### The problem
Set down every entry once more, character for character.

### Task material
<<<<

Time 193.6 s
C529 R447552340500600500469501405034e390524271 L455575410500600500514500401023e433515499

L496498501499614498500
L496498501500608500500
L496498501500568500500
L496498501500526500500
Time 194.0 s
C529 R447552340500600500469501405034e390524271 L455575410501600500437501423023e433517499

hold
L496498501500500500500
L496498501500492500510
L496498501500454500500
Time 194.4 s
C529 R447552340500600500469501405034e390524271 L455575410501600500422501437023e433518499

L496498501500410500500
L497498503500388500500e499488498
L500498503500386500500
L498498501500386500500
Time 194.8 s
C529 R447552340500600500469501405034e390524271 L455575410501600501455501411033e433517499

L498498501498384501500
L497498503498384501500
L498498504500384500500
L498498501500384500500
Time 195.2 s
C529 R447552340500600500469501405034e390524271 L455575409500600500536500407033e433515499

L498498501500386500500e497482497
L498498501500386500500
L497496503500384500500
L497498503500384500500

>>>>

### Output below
Time 193.6 s
C529 R447552340500600500469501405034e390524271 L455575410500600500514500401023e433515499

L496498501499614498500
L496498501500608500500
L496498501500568500500
L496498501500526500500
Time 194.0 s
C529 R447552340500600500469501405034e390524271 L455575410501600500437501423023e433517499

hold
L496498501500500500500
L496498501500492500510
L496498501500454500500
Time 194.4 s
C529 R447552340500600500469501405034e390524271 L455575410501600500422501437023e433518499

L496498501500410500500
L497498503500388500500e499488498
L500498503500386500500
L498498501500386500500
Time 194.8 s
C529 R447552340500600500469501405034e390524271 L455575410501600501455501411033e433517499

L498498501498384501500
L497498503498384501500
L498498504500384500500
L498498501500384500500
Time 195.2 s
C529 R447552340500600500469501405034e390524271 L455575409500600500536500407033e433515499

L498498501500386500500e497482497
L498498501500386500500
L497496503500384500500
L497498503500384500500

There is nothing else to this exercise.